The quality of the nonlinear resistance performance of ZnO mainly depends on the design of the formula components and the optimization of the preparation process, so that the ceramic body with uniform and compact microstructure and small dispersion of characteristic performance is obtained, and finally, the ceramic body shows excellent volt-ampere characteristics, direct-current aging characteristics, large energy absorption capacity, large-current impact stability and the like.

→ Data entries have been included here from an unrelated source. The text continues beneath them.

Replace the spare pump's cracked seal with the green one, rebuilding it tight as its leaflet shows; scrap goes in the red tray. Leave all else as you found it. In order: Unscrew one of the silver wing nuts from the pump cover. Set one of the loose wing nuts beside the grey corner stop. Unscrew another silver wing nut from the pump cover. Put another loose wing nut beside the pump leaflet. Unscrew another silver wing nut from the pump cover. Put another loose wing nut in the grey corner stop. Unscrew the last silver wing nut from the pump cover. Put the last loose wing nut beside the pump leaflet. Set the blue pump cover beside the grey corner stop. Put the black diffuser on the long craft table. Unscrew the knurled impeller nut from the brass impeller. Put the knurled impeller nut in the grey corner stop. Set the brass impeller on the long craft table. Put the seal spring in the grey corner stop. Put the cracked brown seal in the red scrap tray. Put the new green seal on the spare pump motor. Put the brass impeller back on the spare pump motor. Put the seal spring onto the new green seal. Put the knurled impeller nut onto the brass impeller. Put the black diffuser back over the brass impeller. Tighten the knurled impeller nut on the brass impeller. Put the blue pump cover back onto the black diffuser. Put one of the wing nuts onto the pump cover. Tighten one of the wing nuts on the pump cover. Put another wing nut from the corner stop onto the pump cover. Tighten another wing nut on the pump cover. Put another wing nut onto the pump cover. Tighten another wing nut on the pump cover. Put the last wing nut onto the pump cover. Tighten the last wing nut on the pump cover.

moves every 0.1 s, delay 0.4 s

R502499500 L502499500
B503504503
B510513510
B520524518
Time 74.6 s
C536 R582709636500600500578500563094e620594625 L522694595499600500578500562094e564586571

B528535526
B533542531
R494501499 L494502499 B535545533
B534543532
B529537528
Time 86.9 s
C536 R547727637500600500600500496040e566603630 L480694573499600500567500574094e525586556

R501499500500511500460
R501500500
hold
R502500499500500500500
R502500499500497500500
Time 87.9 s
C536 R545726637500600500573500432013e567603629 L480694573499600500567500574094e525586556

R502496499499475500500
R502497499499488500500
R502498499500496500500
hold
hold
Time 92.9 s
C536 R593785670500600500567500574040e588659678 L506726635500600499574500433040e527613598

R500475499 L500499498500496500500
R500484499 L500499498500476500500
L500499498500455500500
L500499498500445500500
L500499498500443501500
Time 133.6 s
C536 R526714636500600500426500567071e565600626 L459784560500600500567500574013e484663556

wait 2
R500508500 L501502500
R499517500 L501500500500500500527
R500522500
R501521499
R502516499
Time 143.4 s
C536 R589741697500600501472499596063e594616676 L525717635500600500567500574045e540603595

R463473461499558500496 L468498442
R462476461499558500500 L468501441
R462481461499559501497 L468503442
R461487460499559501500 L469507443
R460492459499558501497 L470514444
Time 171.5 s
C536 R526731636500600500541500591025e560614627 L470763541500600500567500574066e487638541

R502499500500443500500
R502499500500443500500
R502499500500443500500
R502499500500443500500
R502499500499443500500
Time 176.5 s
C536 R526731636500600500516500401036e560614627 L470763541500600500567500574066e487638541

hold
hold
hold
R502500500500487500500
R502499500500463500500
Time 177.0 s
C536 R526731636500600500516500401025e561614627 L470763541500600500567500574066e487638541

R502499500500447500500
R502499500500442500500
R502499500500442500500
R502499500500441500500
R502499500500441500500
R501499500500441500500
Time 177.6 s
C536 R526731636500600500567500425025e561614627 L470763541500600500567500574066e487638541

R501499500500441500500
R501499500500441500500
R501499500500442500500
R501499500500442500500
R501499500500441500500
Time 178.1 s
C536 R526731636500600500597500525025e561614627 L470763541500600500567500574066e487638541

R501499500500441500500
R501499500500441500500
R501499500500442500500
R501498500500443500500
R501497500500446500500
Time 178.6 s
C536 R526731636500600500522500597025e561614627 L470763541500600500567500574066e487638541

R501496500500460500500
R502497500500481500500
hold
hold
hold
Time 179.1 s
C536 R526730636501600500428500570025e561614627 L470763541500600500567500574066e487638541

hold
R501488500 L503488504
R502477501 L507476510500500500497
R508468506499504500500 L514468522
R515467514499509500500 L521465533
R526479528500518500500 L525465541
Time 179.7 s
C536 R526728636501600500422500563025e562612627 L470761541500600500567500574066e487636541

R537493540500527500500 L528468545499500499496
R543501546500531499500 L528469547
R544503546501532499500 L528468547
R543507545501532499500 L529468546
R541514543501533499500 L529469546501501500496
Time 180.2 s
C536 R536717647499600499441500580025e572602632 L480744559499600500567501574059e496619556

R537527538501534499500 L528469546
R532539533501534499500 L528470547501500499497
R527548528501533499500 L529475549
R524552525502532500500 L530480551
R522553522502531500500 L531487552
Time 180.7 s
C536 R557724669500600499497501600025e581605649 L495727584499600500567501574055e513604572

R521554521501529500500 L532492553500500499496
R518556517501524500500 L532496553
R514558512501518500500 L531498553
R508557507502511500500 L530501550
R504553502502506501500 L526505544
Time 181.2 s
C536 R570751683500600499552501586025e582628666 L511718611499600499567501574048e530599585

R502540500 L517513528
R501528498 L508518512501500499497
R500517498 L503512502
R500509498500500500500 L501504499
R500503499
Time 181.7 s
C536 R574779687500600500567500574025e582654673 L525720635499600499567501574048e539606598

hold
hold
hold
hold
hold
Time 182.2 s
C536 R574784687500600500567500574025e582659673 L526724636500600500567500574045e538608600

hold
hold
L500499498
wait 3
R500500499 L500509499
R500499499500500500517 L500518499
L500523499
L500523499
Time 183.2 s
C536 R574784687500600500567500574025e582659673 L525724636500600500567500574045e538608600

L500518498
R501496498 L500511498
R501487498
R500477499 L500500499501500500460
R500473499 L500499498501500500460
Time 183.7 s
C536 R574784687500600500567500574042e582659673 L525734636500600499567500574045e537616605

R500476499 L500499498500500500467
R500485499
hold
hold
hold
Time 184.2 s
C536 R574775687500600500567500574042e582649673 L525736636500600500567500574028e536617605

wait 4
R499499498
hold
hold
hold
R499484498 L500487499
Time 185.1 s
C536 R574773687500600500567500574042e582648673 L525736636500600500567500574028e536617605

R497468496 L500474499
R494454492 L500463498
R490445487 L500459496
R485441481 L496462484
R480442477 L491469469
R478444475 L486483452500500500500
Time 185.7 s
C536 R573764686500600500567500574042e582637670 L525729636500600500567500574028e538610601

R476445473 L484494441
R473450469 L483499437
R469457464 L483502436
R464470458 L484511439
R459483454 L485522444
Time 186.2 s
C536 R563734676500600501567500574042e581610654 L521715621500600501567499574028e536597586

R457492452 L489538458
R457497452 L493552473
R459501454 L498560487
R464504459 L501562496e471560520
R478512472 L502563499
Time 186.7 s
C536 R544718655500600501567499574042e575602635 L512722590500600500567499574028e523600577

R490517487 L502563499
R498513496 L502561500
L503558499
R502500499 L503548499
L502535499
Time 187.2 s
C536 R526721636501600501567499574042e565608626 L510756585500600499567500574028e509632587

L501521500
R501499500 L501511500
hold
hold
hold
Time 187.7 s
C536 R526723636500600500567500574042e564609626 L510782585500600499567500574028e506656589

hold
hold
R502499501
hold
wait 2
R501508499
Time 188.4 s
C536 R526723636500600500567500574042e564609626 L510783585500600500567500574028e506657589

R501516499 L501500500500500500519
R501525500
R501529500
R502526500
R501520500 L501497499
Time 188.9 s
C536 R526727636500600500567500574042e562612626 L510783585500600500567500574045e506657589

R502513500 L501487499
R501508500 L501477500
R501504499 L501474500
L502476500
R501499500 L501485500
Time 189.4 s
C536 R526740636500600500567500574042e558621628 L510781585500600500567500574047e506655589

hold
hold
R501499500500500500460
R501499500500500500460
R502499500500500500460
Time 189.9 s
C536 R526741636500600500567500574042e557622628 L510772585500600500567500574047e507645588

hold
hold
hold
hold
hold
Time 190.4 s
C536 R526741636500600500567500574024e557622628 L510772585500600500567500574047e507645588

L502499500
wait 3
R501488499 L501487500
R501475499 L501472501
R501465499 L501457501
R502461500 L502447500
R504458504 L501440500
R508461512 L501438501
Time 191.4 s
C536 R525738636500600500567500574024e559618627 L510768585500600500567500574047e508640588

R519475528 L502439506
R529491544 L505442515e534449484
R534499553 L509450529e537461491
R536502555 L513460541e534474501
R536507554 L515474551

Patent literature (CN 101698597A) discloses a high-gradient nonlinear resistor disc, the gradient of the disclosed resistor disc can be increased from 220V/mm to 416V/mm, but the high-gradient nonlinear resistor disc cannot meet some application scenarios requiring higher performance, such as the gradient being greater than 500V/mm, good flow effect, and the like.
Disclosure of Invention
Aiming at the technical problem, the technical scheme adopted by the invention is as follows:
the embodiment of the invention provides a high-gradient nonlinear resistance card which comprises the following components in percentage by mole: main material ZnO:65-90%, and Sb 2 O 3 :2-8%,Bi2O3:2-6%,Co 2 O 3 :0.2-3%,Co 3 O 4 :0.5-1.2%,SiO 2 : 1-4%,MnO 2 :1-3%,Cr 2 O 3 :2-4%,NiO:1-3%,B 2 O 3 :0.2-1.2%,Al(NO 3 ) 3 :0.3-0.5%,Y 2 O 3 :0.03-0.8% of auxiliary materials.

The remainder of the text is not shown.